I am sure you can argue with this one.
Sometimes a board member is valuable in teaching the “how” to get things done inside the company. But experience reinforces the usual fact that a board member telling the CEO or founder “how” to perform a function crosses a line and can diminish the CEO’s confidence and denigrates his or her ability, often in front of the board itself.
Let’s start with the vision for the enterprise
Who is responsible for the vision that drives the company? This is arguably the primary job of the CEO, with agreement from the board. Many entrepreneurs after taking outside investment defer to their board for matters of direction that include setting the vision, as well as executing the plan.
The general rule for founders and CEO’s with a board
Here is a general rule: The CEO sets the sails and points the ship, creating the vision for the company. The board provides input into that vision, testing it against their experience and reason, and challenges it as a part of its duty to protect the shareholders and care for the corporate asset. The board then assures that management receives or has resources to affect the vision, monitoring progress at each step.
What the board does not do
The board does not get involved in how the job is done, but rather why it should be done and perhaps when it should be completed.

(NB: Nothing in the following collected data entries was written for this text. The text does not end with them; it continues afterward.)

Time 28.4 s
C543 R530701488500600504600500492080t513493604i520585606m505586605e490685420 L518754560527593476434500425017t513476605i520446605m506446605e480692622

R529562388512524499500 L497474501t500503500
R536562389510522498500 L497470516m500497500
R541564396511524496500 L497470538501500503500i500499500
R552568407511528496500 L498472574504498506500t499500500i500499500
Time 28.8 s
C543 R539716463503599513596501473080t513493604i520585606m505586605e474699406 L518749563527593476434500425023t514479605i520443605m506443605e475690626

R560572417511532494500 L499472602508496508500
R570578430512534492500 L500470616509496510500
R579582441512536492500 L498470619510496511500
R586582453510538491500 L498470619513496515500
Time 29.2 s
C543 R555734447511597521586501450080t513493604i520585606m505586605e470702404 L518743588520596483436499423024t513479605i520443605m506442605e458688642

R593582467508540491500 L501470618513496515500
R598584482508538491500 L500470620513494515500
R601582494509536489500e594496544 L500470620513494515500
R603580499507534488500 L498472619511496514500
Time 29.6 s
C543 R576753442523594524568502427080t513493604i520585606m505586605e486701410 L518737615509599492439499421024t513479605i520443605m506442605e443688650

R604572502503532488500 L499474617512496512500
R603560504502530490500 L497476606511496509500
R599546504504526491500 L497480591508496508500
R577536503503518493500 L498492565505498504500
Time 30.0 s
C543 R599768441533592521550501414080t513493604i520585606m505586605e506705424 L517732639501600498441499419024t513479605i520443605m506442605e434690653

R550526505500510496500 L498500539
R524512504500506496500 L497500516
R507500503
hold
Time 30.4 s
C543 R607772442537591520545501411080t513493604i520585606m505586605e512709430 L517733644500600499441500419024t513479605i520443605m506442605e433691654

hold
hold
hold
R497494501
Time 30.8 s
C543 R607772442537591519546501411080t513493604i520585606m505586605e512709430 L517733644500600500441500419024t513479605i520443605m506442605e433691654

How a board member can harm the CEO
Once the members, unless invited in a consulting role, involve themselves in execution of the plan, management is robbed of its principle responsibility: execution of the plan approved by the board. When that happens, even a good CEO will pause and defer to the board before making strategic operational decisions, slowing the progress, perhaps endangering the company, by allowing competition to gain ground, and sometimes ceding some control to board members who are remote from the operation and may not be the wisest of advisers in each situation.